Description
Like many other works of climate fiction, such as The Sea and Summer and Here, Kim Stanley Robinson’s New York 2140 pictures a city of the future that has transformed as a result of the rising sea levels caused by a number of dramatic events due to human activity. As a larger genre, climate fiction can offer us a way to picture ourselves in a state of crisis still forthcoming and to help us better prepare for a future where drastic climate events are the new norm if not avert that future all together.
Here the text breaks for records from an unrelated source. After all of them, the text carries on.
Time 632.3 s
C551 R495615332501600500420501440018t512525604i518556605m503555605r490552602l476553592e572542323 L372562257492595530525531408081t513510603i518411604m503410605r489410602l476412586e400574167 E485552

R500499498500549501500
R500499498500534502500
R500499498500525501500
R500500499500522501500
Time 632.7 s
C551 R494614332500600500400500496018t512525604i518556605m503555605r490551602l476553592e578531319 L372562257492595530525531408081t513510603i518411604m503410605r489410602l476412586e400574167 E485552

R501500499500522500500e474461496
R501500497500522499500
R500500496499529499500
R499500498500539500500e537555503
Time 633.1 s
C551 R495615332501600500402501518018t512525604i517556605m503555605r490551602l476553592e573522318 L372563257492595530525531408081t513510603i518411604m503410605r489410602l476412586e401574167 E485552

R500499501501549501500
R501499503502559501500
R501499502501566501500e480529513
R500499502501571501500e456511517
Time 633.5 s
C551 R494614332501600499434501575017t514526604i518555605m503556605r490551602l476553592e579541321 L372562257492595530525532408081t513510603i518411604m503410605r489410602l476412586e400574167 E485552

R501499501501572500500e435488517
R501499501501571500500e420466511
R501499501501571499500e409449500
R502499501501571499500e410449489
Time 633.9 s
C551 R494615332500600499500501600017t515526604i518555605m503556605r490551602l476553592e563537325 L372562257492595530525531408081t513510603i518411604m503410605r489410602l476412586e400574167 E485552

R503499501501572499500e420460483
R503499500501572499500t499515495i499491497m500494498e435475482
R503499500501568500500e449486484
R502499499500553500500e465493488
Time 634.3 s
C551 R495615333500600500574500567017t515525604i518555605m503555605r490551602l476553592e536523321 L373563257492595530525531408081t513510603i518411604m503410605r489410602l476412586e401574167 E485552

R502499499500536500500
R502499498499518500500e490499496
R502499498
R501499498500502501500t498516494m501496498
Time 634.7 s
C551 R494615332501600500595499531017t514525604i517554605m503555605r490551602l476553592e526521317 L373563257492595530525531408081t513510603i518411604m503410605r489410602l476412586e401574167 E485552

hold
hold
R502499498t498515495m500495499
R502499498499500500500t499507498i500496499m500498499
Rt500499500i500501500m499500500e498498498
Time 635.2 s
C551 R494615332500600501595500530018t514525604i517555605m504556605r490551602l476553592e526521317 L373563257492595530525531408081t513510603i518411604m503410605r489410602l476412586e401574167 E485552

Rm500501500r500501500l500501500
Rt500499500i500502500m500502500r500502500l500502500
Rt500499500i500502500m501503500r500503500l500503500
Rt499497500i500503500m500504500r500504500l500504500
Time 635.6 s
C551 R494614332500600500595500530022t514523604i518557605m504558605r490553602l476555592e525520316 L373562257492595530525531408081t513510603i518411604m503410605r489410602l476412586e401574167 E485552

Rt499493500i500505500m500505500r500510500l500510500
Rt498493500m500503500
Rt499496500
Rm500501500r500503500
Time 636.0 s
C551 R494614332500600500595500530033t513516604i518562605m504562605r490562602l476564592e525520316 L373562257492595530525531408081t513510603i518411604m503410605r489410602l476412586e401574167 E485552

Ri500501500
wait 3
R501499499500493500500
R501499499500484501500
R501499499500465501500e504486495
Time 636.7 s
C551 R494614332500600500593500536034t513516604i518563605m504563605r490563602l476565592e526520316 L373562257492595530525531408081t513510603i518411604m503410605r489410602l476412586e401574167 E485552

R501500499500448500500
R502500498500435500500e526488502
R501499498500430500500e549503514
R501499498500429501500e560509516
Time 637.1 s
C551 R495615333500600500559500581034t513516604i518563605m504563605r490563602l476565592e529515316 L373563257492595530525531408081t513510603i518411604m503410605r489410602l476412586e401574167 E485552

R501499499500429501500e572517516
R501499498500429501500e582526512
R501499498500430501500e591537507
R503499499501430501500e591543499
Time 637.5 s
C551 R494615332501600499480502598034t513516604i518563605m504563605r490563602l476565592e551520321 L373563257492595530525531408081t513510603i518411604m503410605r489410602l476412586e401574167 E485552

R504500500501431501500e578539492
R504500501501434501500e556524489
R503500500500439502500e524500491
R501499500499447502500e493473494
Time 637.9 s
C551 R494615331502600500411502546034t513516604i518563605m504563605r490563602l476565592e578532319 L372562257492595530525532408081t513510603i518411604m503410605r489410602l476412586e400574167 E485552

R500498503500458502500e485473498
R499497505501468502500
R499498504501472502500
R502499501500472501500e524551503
Unlike other novels that focus on the anxieties felt over these changes, Robinson focuses on the logic that allows contemporary societies to refuse to confront climate change. The novel challenges the economic ideology that has brought us to our current state of climate denial—the novel is a critique of capital as much as it is a call to action to implement change in our struggle to save our planet.
Details
Title
- Tell Me A Story I Can Believe: A Novel Approach to the Climate Crisis
Contributors
- Miller, Jennie Jean (Author)
- Hanlon, Chris (Thesis director)
- Ramsey, Ramsey (Committee member)
- School of Social and Behavioral Sciences (Contributor, Contributor)
- School of Humanities, Arts, and Cultural Studies (Contributor)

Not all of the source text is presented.